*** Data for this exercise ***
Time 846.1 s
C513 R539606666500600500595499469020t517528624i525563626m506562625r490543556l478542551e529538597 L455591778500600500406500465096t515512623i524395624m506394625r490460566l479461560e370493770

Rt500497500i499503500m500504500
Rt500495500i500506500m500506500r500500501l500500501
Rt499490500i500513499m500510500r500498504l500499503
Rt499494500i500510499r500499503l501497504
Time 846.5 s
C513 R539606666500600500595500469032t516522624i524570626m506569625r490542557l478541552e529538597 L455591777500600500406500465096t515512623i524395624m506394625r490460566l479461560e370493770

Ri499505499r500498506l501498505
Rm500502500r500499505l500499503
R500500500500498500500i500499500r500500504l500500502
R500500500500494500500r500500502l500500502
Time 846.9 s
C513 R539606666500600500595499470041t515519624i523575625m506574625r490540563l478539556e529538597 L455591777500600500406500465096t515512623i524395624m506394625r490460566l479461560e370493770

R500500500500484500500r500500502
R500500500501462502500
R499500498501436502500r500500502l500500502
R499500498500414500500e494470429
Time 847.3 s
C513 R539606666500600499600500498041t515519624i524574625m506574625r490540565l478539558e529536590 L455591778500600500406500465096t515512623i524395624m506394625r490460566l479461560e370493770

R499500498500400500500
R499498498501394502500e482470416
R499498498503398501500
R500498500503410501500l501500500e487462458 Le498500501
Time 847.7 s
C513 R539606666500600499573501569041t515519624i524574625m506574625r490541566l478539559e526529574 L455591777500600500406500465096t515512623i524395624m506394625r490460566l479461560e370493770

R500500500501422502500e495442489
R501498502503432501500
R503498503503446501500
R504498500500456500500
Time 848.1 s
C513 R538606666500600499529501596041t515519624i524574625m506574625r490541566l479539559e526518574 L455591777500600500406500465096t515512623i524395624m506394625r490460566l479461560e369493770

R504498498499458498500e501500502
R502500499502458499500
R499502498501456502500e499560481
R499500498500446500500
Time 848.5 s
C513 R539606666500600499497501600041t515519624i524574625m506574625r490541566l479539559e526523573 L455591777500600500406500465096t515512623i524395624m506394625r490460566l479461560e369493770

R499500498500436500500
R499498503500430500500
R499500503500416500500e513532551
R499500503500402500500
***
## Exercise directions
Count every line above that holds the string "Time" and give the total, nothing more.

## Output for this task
7